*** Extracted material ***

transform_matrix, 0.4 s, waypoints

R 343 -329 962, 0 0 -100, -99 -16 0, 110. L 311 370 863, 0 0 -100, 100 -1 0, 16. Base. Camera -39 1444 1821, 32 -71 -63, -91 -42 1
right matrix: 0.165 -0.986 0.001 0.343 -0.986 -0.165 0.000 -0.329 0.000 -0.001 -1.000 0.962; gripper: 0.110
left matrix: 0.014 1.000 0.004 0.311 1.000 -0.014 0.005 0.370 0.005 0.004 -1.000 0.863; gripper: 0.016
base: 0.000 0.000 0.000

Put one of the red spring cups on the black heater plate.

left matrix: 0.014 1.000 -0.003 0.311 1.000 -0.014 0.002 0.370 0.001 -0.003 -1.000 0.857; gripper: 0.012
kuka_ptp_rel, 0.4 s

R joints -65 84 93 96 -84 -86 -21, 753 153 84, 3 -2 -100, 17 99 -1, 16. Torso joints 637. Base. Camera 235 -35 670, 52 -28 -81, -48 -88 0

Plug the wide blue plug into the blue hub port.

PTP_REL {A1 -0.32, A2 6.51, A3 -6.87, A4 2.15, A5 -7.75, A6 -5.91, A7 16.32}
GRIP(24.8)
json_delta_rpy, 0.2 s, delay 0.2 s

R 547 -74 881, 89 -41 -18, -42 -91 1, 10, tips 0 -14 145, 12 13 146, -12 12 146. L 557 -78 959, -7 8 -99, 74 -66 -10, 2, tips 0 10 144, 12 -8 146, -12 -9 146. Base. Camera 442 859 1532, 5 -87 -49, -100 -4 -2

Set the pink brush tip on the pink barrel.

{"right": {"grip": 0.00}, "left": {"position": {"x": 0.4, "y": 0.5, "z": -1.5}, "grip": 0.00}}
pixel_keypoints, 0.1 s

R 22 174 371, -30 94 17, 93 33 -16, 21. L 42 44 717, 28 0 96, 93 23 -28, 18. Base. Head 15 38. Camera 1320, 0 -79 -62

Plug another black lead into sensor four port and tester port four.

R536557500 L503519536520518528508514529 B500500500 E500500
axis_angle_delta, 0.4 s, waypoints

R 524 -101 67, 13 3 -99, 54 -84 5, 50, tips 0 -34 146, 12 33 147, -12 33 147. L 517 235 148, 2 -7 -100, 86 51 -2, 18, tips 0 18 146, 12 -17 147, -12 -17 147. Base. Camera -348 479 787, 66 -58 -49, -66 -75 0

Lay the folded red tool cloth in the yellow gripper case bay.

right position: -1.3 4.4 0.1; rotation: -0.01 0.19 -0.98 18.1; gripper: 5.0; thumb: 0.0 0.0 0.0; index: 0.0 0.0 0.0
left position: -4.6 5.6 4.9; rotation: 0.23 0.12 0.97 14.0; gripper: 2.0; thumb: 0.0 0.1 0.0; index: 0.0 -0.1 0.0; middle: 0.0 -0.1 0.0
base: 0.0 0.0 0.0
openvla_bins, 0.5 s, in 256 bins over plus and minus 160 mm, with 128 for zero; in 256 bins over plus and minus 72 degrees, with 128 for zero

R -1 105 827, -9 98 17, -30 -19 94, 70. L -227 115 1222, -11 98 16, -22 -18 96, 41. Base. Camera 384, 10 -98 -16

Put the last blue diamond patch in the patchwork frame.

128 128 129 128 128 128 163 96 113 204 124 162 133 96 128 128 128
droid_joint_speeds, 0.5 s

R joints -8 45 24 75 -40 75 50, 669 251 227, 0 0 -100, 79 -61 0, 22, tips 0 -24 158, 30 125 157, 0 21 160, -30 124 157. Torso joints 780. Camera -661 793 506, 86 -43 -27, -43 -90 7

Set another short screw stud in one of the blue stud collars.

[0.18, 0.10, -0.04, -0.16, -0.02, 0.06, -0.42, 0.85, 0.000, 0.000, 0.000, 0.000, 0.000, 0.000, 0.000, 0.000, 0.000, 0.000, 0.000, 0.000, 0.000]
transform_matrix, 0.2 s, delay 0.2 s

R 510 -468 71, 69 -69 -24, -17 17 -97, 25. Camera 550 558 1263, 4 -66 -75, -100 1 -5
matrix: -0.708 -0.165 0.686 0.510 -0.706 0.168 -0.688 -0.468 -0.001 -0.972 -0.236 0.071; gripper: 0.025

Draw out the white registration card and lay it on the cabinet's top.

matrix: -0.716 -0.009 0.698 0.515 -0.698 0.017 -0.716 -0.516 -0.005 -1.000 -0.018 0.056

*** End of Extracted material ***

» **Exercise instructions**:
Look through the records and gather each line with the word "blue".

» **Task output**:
Plug the wide blue plug into the blue hub port.
Put the last blue diamond patch in the patchwork frame.
Set another short screw stud in one of the blue stud collars.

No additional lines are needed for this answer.